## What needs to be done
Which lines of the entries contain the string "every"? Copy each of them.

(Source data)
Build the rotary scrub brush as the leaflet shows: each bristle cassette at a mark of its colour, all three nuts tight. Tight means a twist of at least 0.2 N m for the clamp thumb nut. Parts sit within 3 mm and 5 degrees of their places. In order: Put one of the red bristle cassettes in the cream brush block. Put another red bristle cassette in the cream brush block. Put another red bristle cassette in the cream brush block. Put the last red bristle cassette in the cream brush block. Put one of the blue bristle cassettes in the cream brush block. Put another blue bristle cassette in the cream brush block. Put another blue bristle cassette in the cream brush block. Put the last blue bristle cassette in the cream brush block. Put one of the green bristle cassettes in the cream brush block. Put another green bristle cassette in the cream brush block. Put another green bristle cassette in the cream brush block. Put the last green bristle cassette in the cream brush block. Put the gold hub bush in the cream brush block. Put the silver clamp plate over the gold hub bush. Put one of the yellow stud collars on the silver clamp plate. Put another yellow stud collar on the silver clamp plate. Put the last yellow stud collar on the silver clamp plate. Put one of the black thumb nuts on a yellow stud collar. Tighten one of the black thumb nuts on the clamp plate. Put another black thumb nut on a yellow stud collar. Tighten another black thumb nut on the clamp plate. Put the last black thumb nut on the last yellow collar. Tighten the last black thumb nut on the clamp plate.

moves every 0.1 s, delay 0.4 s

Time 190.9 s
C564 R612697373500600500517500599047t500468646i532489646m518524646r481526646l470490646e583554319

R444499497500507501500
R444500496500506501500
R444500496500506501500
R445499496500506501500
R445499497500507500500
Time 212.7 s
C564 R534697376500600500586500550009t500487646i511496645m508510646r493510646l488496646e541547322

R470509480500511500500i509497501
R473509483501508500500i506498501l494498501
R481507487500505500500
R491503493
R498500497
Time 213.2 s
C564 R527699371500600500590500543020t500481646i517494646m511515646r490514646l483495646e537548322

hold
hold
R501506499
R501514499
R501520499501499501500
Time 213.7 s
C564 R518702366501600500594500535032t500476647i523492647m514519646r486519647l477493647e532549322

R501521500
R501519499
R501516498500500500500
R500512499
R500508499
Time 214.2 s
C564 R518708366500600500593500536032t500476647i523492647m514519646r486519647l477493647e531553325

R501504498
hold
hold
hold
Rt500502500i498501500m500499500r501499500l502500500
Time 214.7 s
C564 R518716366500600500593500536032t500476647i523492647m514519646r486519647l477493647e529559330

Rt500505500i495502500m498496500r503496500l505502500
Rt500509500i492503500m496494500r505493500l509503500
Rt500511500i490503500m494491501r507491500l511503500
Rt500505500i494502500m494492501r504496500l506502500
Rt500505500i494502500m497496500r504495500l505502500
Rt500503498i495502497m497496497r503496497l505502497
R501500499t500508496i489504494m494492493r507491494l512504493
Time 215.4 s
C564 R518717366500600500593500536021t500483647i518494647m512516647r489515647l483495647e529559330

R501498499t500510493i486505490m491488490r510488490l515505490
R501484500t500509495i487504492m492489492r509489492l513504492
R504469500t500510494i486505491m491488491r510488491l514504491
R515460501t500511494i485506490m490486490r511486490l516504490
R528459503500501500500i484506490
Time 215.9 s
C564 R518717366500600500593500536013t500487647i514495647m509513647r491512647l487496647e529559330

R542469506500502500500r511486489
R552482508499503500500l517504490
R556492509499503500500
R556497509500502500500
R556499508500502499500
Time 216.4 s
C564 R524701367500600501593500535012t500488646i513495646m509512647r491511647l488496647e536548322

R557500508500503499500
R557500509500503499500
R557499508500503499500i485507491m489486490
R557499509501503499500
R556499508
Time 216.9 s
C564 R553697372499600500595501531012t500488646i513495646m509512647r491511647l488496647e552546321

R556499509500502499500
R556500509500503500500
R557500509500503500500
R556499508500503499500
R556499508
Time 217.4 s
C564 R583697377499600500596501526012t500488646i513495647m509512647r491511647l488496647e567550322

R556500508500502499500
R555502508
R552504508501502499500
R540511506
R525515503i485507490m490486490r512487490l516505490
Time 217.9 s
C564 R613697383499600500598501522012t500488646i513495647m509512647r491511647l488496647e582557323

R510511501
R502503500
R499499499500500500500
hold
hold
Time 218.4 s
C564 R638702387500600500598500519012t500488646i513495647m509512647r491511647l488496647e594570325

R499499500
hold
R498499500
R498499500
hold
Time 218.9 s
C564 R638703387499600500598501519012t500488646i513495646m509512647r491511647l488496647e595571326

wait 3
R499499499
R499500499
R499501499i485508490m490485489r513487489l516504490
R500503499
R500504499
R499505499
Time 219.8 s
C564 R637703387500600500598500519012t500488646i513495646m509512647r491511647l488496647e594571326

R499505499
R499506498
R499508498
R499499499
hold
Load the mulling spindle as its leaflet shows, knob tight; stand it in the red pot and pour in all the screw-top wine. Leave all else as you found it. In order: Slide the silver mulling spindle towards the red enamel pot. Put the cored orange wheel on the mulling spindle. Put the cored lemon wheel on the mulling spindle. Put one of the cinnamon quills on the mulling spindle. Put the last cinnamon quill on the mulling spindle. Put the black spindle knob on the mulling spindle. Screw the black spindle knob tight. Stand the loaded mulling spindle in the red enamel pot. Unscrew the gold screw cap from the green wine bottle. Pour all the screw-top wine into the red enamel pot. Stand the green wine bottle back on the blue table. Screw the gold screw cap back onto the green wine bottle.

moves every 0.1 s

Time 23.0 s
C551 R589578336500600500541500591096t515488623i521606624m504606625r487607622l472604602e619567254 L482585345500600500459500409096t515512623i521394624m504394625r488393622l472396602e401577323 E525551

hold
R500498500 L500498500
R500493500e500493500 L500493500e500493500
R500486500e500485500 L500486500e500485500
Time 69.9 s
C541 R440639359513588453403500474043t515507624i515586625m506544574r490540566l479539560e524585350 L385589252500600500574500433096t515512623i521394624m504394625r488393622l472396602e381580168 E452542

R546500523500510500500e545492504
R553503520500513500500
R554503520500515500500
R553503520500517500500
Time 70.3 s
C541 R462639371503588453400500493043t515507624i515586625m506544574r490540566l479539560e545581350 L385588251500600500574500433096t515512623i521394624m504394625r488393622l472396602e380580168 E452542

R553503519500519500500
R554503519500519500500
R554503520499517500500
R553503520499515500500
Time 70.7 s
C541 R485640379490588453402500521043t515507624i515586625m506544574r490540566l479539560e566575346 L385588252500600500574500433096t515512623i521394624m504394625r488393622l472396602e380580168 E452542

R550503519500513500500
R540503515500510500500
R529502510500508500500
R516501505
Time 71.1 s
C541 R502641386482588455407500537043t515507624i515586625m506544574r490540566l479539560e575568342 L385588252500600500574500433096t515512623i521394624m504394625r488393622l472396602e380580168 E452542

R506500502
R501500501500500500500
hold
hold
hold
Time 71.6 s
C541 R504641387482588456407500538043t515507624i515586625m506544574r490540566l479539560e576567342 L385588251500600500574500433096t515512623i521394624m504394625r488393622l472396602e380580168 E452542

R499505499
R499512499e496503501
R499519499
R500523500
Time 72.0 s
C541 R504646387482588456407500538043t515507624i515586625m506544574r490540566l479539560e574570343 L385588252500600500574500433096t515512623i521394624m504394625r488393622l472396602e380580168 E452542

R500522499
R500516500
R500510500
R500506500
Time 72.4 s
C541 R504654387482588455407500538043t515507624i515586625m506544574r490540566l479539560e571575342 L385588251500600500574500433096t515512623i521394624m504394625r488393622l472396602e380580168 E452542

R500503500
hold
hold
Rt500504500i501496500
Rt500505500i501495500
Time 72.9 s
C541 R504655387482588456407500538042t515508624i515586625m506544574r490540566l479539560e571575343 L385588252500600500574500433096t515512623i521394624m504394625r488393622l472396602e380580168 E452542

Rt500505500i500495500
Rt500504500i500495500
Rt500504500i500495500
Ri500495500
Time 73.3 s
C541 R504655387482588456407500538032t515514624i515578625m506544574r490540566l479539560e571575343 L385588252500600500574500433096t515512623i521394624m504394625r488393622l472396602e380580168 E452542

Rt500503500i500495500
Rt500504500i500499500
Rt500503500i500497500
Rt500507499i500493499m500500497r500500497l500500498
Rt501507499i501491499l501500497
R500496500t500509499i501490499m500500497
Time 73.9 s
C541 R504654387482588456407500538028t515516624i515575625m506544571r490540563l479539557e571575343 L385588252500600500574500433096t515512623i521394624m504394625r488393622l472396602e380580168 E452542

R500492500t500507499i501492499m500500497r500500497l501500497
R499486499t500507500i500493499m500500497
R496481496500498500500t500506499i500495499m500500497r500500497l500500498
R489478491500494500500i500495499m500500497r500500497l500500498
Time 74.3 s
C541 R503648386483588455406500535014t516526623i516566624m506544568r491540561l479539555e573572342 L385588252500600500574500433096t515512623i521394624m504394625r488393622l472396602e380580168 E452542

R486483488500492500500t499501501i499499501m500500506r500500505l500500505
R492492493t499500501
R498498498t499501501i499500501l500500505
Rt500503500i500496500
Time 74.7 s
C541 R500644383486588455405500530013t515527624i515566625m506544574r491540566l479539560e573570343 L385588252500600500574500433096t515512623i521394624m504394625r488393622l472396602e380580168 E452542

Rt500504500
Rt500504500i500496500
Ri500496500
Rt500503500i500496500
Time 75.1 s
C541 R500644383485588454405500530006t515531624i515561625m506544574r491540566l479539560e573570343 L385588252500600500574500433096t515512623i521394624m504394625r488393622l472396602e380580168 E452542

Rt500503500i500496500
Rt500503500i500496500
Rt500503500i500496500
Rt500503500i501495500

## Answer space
moves every 0.1 s, delay 0.4 s
moves every 0.1 s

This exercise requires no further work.